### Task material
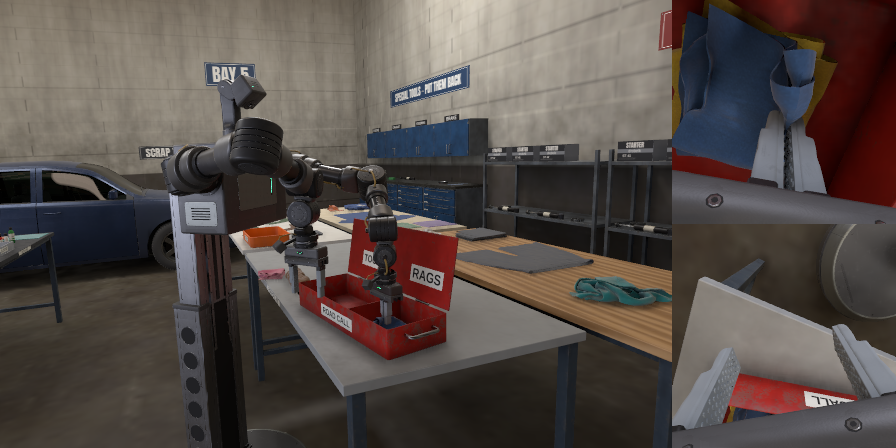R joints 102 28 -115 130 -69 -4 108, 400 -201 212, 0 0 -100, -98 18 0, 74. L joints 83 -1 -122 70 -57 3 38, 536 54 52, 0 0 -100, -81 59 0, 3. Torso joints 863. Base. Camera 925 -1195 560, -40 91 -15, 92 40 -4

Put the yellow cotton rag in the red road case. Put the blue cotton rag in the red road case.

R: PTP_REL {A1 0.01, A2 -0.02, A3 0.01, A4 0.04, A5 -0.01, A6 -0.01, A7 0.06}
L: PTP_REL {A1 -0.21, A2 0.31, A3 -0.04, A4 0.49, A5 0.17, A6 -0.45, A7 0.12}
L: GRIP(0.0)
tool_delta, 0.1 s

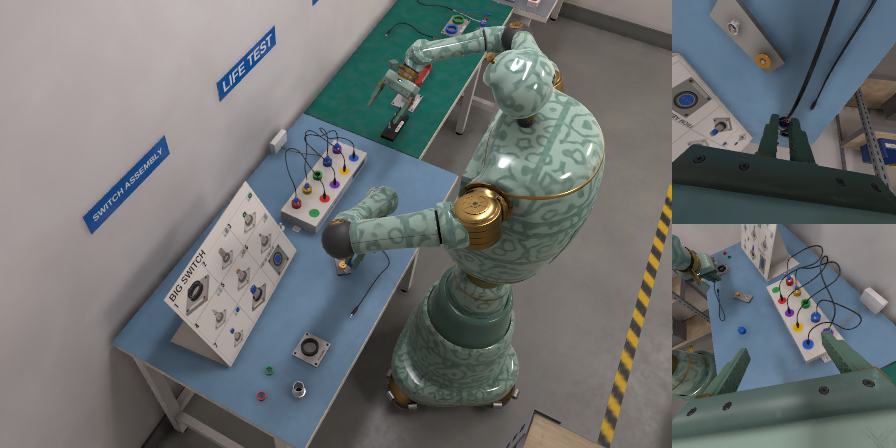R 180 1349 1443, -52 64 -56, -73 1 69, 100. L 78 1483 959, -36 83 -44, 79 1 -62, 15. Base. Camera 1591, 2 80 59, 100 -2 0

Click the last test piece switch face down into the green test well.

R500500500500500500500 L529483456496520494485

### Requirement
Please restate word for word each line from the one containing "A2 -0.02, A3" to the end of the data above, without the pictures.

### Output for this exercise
R: PTP_REL {A1 0.01, A2 -0.02, A3 0.01, A4 0.04, A5 -0.01, A6 -0.01, A7 0.06}
L: PTP_REL {A1 -0.21, A2 0.31, A3 -0.04, A4 0.49, A5 0.17, A6 -0.45, A7 0.12}
L: GRIP(0.0)
tool_delta, 0.1 s

R 180 1349 1443, -52 64 -56, -73 1 69, 100. L 78 1483 959, -36 83 -44, 79 1 -62, 15. Base. Camera 1591, 2 80 59, 100 -2 0

Click the last test piece switch face down into the green test well.

R500500500500500500500 L529483456496520494485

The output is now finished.